作戦
Future Arc号に乗船する人類が無事に地球に降り立つには……
===3===
エリアスの解析の結果、模造品である可能性が高いとのことだった。そこから導き出されたこの世界の状況……それは ルシウスという存在は多数の精神意識をトレースするのではなく、少数の精神意識を完全に掌握、コントロールすることに特化した存在のようだ。この世界の管理者はモンスターだな。全て自分たちの思うがままに人類をコントロールしている。
「鏑木先輩。これは厄介ですね。国民をこちら側につかせることは事実上不可能です。数の上では15千万人と5千万人の差があります。ここは穏便にことを運んだほうが良いとは思いますが、数の差を打ち砕く戦法を……」
「なんでお前はそんなに好戦的なんだ。相手は犯罪者じゃないぞ。それに俺たちは今、警察官ではない。冷静に考えろ」
「鏑木先輩がまともなことを言うなんて、明日槍でも降るんじゃないですかね」
「お前は俺をなんだと思ってるんだ。さて、エリアス、どうだ。この環境下で我々は適合出来ると思うか?」
「鏑木様、珠里様。結果から申し上げますと可能です。ですがそれはルシウスの管理可能な人口、かつ、完全管理下に入ることが条件となります。この条件を逸脱するとバランスが崩壊、同時に世界の崩壊に繋がる可能性が計算上、高くなっております」
ここで考えられるパターンは4パターンほどか。
(1)エリアスの計算通りにルシウスの管理下に入ってこの世界で暮らす。その場合には選別外の人間は宇宙空間で冷凍睡眠を継続してもらうことになる
(2)アルバラードの警告を無視してこの世界のを意図的に崩壊、我々の文明で上書きする。
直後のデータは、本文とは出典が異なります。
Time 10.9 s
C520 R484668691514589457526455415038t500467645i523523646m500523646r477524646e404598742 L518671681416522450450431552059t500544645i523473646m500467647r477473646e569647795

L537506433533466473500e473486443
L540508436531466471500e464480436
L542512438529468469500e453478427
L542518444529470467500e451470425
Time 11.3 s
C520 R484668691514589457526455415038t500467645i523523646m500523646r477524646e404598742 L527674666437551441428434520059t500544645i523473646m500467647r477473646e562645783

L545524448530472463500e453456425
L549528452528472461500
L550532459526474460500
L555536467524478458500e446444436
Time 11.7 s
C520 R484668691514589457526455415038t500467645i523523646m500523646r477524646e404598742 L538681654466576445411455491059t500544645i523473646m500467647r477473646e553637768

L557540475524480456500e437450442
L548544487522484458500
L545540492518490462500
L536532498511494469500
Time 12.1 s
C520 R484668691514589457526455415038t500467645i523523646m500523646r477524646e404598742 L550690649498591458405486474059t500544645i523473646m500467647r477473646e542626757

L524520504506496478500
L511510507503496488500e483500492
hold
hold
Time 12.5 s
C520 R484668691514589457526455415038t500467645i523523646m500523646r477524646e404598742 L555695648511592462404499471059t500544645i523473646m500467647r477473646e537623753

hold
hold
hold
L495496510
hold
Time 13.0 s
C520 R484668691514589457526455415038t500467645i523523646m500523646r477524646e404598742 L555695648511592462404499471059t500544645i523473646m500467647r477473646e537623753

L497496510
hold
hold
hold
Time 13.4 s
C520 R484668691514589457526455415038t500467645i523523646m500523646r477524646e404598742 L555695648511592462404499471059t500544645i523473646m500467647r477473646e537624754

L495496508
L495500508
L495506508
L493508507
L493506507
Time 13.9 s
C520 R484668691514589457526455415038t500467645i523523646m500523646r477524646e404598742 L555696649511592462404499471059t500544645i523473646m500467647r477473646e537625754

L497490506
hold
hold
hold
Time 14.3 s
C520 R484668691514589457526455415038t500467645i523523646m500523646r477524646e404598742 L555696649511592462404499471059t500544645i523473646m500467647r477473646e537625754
その場合には争いが起きて、この世界の15千万人、我々の何割かの人口を失うことになるだろう。
(3)ルシウスをエリアスの管理下に置き、我々がアルバラードの上位権限者としてこの世界をコントロールする
(4)我々はFuture Ark号に引き上げ、再び新天地を求めて宇宙の大海原に漕ぎ出す
最も犠牲者のでない案は(3)になるが……。あの管理棟はシールドが張られておりエリアスのリンク機能は使えない。その部分の文明レベルは彼らのほうが上というわけだ。逆にルシウスにエリアスをコントロールされないように対策を考える必要があるな。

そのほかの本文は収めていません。